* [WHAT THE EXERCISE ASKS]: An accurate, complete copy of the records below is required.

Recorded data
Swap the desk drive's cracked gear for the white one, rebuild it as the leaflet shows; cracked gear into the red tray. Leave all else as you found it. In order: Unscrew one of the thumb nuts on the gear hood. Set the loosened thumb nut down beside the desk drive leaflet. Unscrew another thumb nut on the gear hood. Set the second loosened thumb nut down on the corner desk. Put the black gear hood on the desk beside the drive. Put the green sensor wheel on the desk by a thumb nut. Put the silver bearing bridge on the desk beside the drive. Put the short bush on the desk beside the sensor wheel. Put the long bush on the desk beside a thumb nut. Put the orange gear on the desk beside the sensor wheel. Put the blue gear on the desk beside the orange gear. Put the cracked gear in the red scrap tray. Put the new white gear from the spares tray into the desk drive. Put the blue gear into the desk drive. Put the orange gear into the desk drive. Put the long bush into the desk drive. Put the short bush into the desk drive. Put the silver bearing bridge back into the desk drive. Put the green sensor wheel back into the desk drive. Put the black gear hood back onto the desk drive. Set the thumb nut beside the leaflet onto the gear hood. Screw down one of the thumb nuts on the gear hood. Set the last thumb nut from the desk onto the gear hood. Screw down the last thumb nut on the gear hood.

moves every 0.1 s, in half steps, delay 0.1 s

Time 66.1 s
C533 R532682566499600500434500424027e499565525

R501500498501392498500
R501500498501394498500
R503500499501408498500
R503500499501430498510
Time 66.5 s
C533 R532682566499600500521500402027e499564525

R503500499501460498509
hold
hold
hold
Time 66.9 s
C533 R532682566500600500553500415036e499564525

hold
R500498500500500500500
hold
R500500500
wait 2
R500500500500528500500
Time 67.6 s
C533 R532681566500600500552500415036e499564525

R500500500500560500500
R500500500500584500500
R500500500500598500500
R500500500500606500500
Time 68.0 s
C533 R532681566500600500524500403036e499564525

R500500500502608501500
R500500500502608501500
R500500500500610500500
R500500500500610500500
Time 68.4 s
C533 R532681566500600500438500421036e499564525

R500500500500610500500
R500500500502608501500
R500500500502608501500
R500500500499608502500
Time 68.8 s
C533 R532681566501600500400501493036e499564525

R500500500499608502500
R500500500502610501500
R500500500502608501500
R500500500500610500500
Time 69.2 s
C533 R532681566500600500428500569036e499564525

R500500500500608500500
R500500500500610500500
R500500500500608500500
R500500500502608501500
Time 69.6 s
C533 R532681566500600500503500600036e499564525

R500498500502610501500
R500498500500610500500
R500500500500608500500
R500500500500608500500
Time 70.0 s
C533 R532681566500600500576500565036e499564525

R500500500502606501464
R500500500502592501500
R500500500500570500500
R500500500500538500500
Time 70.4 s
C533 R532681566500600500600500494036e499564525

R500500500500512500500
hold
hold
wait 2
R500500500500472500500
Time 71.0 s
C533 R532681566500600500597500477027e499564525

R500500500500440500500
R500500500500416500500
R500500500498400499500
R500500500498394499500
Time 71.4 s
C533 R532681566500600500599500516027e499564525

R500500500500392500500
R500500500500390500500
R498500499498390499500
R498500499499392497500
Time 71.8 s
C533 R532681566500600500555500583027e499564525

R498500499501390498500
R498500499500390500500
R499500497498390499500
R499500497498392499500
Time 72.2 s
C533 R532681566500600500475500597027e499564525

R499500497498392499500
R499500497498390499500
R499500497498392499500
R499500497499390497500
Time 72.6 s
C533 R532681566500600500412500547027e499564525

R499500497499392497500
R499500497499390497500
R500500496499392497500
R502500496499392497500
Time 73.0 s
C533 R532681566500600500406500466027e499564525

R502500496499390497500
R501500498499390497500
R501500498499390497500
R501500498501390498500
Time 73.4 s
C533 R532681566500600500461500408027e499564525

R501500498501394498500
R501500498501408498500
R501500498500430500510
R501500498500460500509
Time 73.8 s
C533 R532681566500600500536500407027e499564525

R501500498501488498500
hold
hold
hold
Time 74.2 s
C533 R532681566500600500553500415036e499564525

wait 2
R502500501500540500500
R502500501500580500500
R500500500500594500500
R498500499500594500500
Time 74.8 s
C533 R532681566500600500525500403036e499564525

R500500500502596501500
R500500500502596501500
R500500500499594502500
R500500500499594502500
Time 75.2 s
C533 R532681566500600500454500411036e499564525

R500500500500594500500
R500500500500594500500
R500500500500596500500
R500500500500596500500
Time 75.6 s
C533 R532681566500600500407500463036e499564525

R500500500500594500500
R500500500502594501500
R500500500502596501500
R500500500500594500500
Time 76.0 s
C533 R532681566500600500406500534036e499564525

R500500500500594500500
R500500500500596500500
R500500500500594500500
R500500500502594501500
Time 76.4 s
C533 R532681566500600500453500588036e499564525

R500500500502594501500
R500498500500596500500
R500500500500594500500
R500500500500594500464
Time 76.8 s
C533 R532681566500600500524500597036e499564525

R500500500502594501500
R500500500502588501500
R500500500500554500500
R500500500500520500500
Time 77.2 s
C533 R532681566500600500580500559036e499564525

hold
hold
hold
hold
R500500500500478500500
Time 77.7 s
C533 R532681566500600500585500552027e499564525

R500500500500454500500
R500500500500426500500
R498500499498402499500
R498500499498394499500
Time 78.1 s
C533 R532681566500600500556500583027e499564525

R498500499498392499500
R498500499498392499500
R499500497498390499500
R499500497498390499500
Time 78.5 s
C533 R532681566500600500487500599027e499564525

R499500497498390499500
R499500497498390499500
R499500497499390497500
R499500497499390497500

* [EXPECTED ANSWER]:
Swap the desk drive's cracked gear for the white one, rebuild it as the leaflet shows; cracked gear into the red tray. Leave all else as you found it. In order: Unscrew one of the thumb nuts on the gear hood. Set the loosened thumb nut down beside the desk drive leaflet. Unscrew another thumb nut on the gear hood. Set the second loosened thumb nut down on the corner desk. Put the black gear hood on the desk beside the drive. Put the green sensor wheel on the desk by a thumb nut. Put the silver bearing bridge on the desk beside the drive. Put the short bush on the desk beside the sensor wheel. Put the long bush on the desk beside a thumb nut. Put the orange gear on the desk beside the sensor wheel. Put the blue gear on the desk beside the orange gear. Put the cracked gear in the red scrap tray. Put the new white gear from the spares tray into the desk drive. Put the blue gear into the desk drive. Put the orange gear into the desk drive. Put the long bush into the desk drive. Put the short bush into the desk drive. Put the silver bearing bridge back into the desk drive. Put the green sensor wheel back into the desk drive. Put the black gear hood back onto the desk drive. Set the thumb nut beside the leaflet onto the gear hood. Screw down one of the thumb nuts on the gear hood. Set the last thumb nut from the desk onto the gear hood. Screw down the last thumb nut on the gear hood.

moves every 0.1 s, in half steps, delay 0.1 s

Time 66.1 s
C533 R532682566499600500434500424027e499565525

R501500498501392498500
R501500498501394498500
R503500499501408498500
R503500499501430498510
Time 66.5 s
C533 R532682566499600500521500402027e499564525

R503500499501460498509
hold
hold
hold
Time 66.9 s
C533 R532682566500600500553500415036e499564525

hold
R500498500500500500500
hold
R500500500
wait 2
R500500500500528500500
Time 67.6 s
C533 R532681566500600500552500415036e499564525

R500500500500560500500
R500500500500584500500
R500500500500598500500
R500500500500606500500
Time 68.0 s
C533 R532681566500600500524500403036e499564525

R500500500502608501500
R500500500502608501500
R500500500500610500500
R500500500500610500500
Time 68.4 s
C533 R532681566500600500438500421036e499564525

R500500500500610500500
R500500500502608501500
R500500500502608501500
R500500500499608502500
Time 68.8 s
C533 R532681566501600500400501493036e499564525

R500500500499608502500
R500500500502610501500
R500500500502608501500
R500500500500610500500
Time 69.2 s
C533 R532681566500600500428500569036e499564525

R500500500500608500500
R500500500500610500500
R500500500500608500500
R500500500502608501500
Time 69.6 s
C533 R532681566500600500503500600036e499564525

R500498500502610501500
R500498500500610500500
R500500500500608500500
R500500500500608500500
Time 70.0 s
C533 R532681566500600500576500565036e499564525

R500500500502606501464
R500500500502592501500
R500500500500570500500
R500500500500538500500
Time 70.4 s
C533 R532681566500600500600500494036e499564525

R500500500500512500500
hold
hold
wait 2
R500500500500472500500
Time 71.0 s
C533 R532681566500600500597500477027e499564525

R500500500500440500500
R500500500500416500500
R500500500498400499500
R500500500498394499500
Time 71.4 s
C533 R532681566500600500599500516027e499564525

R500500500500392500500
R500500500500390500500
R498500499498390499500
R498500499499392497500
Time 71.8 s
C533 R532681566500600500555500583027e499564525

R498500499501390498500
R498500499500390500500
R499500497498390499500
R499500497498392499500
Time 72.2 s
C533 R532681566500600500475500597027e499564525

R499500497498392499500
R499500497498390499500
R499500497498392499500
R499500497499390497500
Time 72.6 s
C533 R532681566500600500412500547027e499564525

R499500497499392497500
R499500497499390497500
R500500496499392497500
R502500496499392497500
Time 73.0 s
C533 R532681566500600500406500466027e499564525

R502500496499390497500
R501500498499390497500
R501500498499390497500
R501500498501390498500
Time 73.4 s
C533 R532681566500600500461500408027e499564525

R501500498501394498500
R501500498501408498500
R501500498500430500510
R501500498500460500509
Time 73.8 s
C533 R532681566500600500536500407027e499564525

R501500498501488498500
hold
hold
hold
Time 74.2 s
C533 R532681566500600500553500415036e499564525

wait 2
R502500501500540500500
R502500501500580500500
R500500500500594500500
R498500499500594500500
Time 74.8 s
C533 R532681566500600500525500403036e499564525

R500500500502596501500
R500500500502596501500
R500500500499594502500
R500500500499594502500
Time 75.2 s
C533 R532681566500600500454500411036e499564525

R500500500500594500500
R500500500500594500500
R500500500500596500500
R500500500500596500500
Time 75.6 s
C533 R532681566500600500407500463036e499564525

R500500500500594500500
R500500500502594501500
R500500500502596501500
R500500500500594500500
Time 76.0 s
C533 R532681566500600500406500534036e499564525

R500500500500594500500
R500500500500596500500
R500500500500594500500
R500500500502594501500
Time 76.4 s
C533 R532681566500600500453500588036e499564525

R500500500502594501500
R500498500500596500500
R500500500500594500500
R500500500500594500464
Time 76.8 s
C533 R532681566500600500524500597036e499564525

R500500500502594501500
R500500500502588501500
R500500500500554500500
R500500500500520500500
Time 77.2 s
C533 R532681566500600500580500559036e499564525

hold
hold
hold
hold
R500500500500478500500
Time 77.7 s
C533 R532681566500600500585500552027e499564525

R500500500500454500500
R500500500500426500500
R498500499498402499500
R498500499498394499500
Time 78.1 s
C533 R532681566500600500556500583027e499564525

R498500499498392499500
R498500499498392499500
R499500497498390499500
R499500497498390499500
Time 78.5 s
C533 R532681566500600500487500599027e499564525

R499500497498390499500
R499500497498390499500
R499500497499390497500
R499500497499390497500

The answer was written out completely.